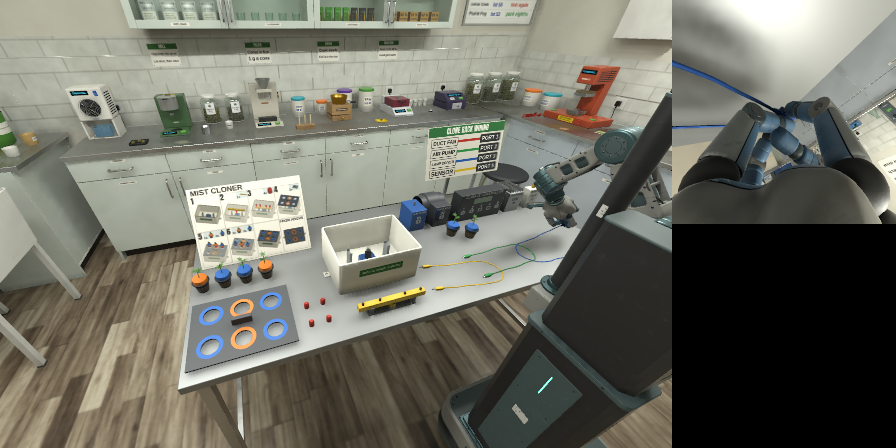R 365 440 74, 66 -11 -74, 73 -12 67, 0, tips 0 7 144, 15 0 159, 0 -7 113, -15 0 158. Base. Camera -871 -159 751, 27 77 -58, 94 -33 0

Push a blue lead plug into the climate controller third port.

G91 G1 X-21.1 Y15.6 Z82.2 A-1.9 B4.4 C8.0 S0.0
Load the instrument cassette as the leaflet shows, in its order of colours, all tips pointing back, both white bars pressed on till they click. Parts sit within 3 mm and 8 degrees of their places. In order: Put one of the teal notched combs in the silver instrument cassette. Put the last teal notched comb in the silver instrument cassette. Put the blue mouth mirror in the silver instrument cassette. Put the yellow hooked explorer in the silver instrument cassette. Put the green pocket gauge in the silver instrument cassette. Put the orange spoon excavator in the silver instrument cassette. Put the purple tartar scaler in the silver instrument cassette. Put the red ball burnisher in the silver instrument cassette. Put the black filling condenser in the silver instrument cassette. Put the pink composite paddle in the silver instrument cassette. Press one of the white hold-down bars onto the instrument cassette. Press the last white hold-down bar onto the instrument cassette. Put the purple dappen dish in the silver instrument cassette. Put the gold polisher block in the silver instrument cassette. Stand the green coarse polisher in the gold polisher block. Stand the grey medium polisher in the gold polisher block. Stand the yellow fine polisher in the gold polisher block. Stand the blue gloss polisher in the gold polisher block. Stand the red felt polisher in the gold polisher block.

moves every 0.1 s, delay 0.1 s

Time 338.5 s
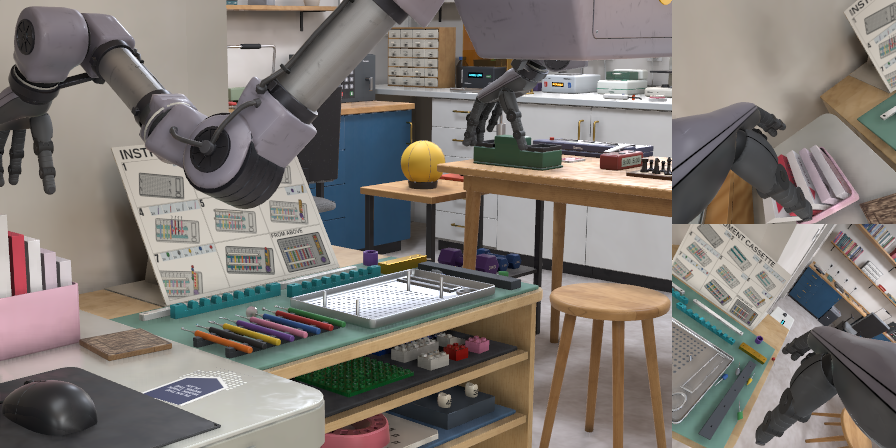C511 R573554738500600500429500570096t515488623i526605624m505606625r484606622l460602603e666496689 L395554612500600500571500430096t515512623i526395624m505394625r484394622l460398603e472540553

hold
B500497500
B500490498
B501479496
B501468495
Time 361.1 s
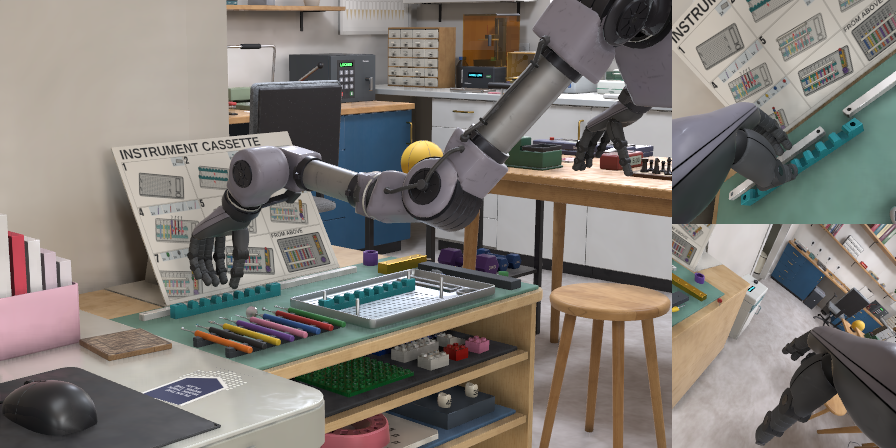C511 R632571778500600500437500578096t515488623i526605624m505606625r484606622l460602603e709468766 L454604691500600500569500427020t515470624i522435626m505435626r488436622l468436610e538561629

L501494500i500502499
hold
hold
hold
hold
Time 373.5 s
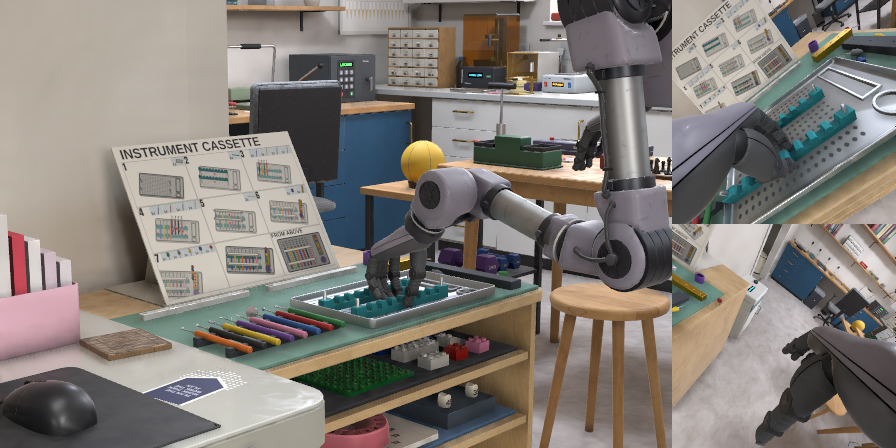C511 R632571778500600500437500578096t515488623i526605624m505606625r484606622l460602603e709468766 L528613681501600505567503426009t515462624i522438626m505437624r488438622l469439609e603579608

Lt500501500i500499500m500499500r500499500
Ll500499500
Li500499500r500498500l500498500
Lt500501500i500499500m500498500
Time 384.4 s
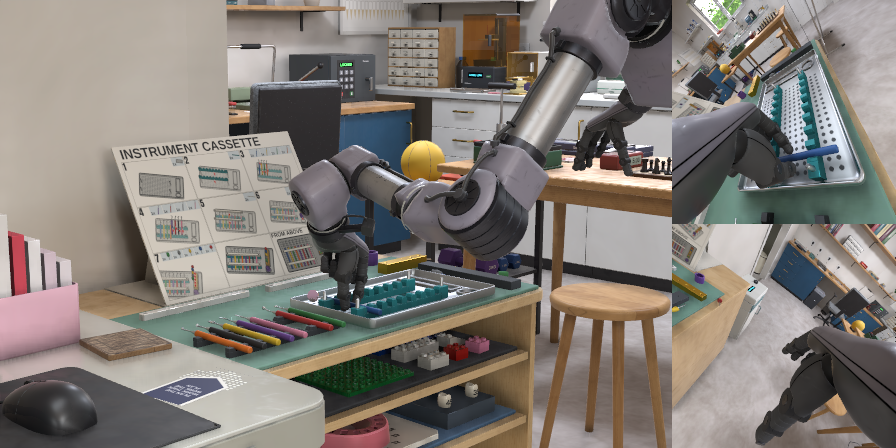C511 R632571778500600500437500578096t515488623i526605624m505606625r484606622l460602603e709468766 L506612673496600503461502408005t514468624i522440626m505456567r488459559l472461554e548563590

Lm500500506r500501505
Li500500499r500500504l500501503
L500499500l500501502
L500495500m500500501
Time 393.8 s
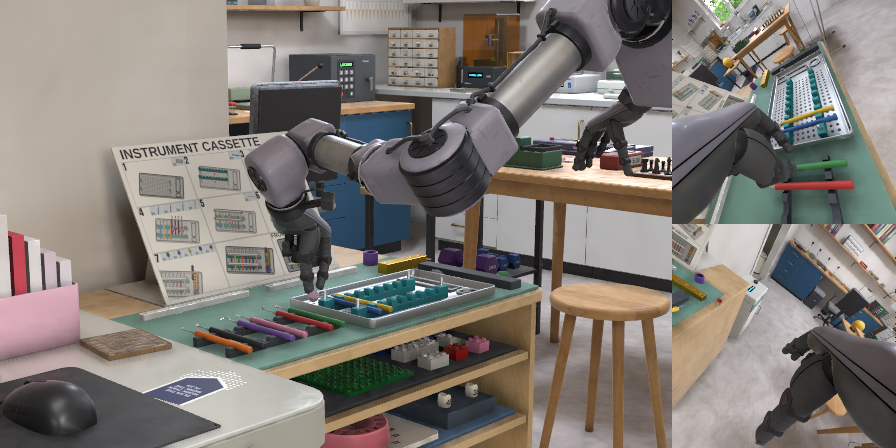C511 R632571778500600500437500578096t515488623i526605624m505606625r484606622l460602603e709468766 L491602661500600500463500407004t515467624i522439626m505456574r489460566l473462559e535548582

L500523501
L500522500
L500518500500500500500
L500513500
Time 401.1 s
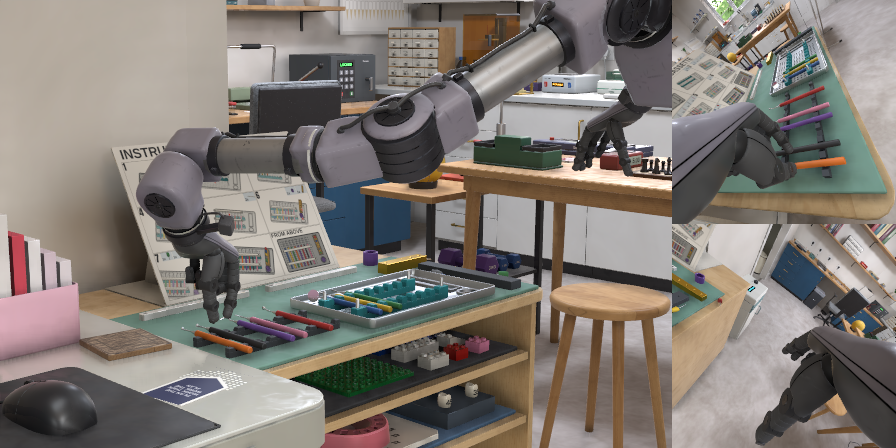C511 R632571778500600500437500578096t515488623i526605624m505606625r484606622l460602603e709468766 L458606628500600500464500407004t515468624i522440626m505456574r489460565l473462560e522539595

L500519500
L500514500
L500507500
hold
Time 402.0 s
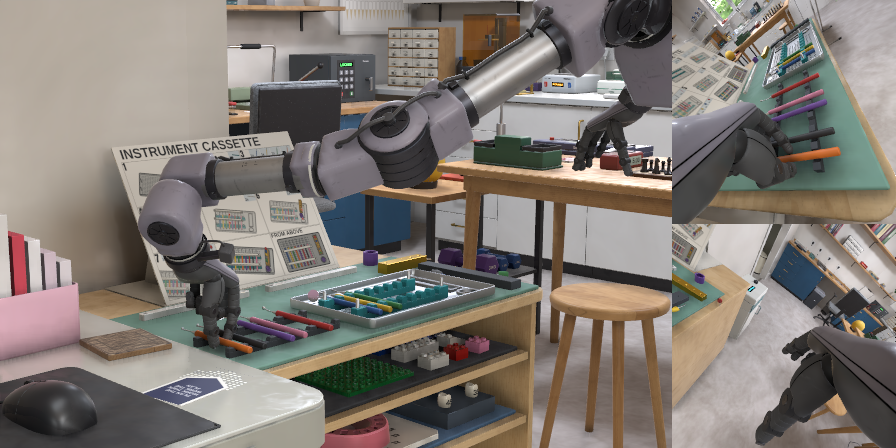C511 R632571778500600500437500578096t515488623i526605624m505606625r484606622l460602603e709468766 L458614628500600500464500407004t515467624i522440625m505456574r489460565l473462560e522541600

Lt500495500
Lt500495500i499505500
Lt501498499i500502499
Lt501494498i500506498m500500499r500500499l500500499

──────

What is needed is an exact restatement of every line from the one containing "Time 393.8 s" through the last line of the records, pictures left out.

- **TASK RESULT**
Time 393.8 s
C511 R632571778500600500437500578096t515488623i526605624m505606625r484606622l460602603e709468766 L491602661500600500463500407004t515467624i522439626m505456574r489460566l473462559e535548582

L500523501
L500522500
L500518500500500500500
L500513500
Time 401.1 s
C511 R632571778500600500437500578096t515488623i526605624m505606625r484606622l460602603e709468766 L458606628500600500464500407004t515468624i522440626m505456574r489460565l473462560e522539595

L500519500
L500514500
L500507500
hold
Time 402.0 s
C511 R632571778500600500437500578096t515488623i526605624m505606625r484606622l460602603e709468766 L458614628500600500464500407004t515467624i522440625m505456574r489460565l473462560e522541600

Lt500495500
Lt500495500i499505500
Lt501498499i500502499
Lt501494498i500506498m500500499r500500499l500500499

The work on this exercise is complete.